There are 4 comments battling for the truth! Have your say!

  1. Glad to see you’re not going to quit and I know it is really hard for you to say “I didn’t do it good enough, I need to improve” We hear from parents so often that this teacher just isn’t meeting my child’s needs -my question to them would be – Are you?

    Words by Nancy on February 8, 2006 at 7:50 pm | #

  2. I’d quit. Use the time to take care of you. Parents won’t be satisfied till they get the weakling they want.

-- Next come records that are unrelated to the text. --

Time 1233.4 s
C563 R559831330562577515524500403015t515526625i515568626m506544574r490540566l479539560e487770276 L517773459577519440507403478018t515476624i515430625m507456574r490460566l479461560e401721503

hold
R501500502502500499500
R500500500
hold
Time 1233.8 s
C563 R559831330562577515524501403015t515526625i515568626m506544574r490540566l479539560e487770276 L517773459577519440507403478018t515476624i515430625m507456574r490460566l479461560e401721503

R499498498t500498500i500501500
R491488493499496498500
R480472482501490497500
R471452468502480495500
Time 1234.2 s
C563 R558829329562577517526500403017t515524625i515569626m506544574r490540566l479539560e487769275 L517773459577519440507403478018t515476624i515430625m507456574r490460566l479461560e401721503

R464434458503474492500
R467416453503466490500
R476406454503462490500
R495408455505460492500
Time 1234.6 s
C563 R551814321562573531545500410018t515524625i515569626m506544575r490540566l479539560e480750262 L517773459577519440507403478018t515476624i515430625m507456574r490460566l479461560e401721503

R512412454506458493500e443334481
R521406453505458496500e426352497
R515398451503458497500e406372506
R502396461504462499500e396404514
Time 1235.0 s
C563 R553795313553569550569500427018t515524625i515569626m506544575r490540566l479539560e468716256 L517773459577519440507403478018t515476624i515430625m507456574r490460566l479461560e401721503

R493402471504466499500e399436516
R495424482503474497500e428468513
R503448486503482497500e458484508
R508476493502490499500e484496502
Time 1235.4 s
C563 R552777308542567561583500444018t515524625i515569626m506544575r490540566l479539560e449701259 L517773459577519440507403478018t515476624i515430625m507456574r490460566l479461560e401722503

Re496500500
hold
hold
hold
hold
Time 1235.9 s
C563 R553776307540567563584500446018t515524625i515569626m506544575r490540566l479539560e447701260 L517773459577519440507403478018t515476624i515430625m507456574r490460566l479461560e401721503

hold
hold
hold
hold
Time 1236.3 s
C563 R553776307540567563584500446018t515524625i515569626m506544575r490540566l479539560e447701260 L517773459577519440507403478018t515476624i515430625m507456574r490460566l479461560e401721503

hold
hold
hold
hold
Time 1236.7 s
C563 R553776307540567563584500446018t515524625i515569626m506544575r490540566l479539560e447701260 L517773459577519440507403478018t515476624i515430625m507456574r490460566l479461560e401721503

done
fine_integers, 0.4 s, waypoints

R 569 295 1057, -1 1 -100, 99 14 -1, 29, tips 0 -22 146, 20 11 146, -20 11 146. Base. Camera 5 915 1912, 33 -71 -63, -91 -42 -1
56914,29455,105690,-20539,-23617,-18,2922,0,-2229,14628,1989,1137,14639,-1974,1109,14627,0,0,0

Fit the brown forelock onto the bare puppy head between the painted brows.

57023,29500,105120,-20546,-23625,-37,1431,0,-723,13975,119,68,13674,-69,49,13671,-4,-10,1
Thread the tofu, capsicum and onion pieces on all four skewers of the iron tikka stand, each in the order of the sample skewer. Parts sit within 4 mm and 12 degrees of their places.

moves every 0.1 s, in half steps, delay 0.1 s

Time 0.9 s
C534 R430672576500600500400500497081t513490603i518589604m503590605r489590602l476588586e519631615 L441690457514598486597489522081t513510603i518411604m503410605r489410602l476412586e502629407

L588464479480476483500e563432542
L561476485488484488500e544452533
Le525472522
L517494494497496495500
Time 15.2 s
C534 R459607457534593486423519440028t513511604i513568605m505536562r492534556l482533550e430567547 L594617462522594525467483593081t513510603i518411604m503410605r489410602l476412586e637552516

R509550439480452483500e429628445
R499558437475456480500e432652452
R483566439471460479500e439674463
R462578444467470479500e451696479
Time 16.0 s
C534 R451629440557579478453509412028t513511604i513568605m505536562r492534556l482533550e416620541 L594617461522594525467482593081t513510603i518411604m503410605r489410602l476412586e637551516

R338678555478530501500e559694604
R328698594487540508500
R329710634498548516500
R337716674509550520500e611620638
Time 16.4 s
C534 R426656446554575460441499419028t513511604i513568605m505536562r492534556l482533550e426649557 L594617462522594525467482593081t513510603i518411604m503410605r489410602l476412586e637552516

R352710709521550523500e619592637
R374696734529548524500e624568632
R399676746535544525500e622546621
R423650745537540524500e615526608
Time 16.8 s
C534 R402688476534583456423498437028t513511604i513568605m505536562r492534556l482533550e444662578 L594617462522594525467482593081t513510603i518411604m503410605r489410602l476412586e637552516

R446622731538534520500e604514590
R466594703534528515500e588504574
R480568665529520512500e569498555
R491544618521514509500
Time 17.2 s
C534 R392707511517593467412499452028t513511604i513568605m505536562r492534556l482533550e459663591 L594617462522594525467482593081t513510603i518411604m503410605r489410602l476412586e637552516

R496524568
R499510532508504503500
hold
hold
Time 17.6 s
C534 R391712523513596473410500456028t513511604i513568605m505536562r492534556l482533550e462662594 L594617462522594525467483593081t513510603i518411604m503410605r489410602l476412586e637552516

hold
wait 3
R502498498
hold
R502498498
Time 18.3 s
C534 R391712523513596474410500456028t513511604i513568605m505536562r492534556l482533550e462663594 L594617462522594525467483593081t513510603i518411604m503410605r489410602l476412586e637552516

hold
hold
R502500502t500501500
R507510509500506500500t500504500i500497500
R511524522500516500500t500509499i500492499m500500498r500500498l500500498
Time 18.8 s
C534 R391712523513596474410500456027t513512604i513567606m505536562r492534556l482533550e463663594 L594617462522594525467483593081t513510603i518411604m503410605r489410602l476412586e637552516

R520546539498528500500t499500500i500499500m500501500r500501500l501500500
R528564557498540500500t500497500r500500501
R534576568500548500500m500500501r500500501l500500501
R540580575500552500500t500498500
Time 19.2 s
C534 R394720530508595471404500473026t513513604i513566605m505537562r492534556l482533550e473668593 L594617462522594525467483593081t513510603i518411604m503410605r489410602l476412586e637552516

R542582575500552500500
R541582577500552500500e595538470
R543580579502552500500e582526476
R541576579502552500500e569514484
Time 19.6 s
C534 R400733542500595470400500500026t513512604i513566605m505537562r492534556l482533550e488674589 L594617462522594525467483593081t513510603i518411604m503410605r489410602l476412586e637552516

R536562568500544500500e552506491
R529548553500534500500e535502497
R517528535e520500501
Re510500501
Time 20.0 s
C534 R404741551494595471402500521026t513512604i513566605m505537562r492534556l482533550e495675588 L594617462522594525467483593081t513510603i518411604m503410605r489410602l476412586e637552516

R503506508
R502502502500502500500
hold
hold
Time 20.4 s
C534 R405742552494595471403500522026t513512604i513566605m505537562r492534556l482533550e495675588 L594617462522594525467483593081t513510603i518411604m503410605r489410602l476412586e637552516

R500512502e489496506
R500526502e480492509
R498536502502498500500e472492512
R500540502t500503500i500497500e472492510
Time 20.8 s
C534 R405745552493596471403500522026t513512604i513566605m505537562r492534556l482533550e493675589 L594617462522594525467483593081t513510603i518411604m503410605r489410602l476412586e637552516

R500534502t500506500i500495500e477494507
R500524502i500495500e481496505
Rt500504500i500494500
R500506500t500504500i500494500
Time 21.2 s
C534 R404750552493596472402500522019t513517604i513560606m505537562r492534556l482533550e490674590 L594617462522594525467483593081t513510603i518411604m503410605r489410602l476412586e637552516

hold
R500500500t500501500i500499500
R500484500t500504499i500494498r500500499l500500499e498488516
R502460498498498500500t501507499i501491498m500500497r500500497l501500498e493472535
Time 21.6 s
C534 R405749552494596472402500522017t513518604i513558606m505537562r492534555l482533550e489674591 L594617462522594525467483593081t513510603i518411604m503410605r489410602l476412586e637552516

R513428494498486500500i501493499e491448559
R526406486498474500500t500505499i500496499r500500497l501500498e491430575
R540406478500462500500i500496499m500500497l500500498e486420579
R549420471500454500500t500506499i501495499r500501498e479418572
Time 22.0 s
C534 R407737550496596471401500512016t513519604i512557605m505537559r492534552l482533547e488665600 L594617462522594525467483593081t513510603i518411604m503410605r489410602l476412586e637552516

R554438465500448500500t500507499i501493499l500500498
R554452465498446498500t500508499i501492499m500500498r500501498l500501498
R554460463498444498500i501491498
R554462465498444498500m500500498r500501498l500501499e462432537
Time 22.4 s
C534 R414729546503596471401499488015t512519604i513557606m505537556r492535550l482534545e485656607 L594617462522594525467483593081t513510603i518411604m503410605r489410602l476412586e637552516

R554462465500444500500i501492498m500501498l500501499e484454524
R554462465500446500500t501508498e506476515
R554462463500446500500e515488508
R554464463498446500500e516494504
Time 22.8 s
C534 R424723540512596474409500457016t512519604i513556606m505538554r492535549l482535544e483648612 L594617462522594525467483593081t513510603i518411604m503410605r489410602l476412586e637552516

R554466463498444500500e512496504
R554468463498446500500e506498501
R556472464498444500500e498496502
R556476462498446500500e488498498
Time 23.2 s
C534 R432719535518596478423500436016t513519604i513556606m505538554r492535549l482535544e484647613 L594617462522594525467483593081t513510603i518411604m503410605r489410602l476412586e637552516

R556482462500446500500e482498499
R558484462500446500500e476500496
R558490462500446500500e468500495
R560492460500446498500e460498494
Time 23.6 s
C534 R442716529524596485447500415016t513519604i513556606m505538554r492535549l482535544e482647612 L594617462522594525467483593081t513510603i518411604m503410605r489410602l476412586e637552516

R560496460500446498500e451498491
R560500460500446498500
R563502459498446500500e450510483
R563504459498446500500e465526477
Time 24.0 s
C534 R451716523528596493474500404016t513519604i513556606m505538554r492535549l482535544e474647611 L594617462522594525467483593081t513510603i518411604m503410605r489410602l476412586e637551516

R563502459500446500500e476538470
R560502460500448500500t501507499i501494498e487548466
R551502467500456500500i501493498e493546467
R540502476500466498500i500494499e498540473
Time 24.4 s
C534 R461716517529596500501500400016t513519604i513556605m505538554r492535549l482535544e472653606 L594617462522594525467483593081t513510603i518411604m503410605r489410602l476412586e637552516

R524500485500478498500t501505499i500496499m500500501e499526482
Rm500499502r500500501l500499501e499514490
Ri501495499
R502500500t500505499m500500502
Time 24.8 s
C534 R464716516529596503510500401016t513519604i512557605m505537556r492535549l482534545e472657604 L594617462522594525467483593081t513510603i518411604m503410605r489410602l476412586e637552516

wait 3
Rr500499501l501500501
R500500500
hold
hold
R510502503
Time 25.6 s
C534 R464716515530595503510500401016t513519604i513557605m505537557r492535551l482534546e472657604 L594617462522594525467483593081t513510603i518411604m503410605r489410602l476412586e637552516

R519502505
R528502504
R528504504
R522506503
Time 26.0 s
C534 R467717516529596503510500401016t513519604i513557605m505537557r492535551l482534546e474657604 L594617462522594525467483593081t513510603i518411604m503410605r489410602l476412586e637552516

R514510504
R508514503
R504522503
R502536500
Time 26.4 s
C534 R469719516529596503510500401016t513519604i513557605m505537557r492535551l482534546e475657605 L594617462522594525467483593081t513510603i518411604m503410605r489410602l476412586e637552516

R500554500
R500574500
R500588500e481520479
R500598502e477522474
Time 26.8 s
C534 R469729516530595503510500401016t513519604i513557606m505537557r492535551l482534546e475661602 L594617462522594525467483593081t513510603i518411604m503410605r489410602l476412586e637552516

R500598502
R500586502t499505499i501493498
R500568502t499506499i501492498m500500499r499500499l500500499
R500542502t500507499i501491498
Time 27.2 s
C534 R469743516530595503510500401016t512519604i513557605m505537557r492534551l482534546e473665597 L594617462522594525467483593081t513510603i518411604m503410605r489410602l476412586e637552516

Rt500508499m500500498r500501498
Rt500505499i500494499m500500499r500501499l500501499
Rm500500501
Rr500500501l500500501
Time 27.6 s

    Words by cowpoke on February 9, 2006 at 1:53 am | #

  3. I am glad to see you are sticking it out yeah parents suck but you will learn alot by getting through it and for us it is very hard to say i did’nt do it good enough the first time that is somthing we are cursed with it is hard to take critism when you know it is b.s. here is another thing you should ask the gifted lady why are the adults agreeeing with a 3rd grader instead of an adult kids that young DO NOT KNOW what is best for them.

    Words by Glenn on February 9, 2006 at 10:30 am | #

  4. I feel that pit in your stomach. It instantly forms the moment you realize someone thinks that you are some how harming the most important thing in their life, their child. You can’t help but wonder if they’re right. This is the curse of a good teacher. Teaching is an awesome responsibility and a teacher who questions their right to such a role keeps him/her sharp. You’ve done the right thing. You got over the emotions, opened yourself for critisim and learning, and did not quit. You are deep down sensitive, humble and resilient….I already knew that about you.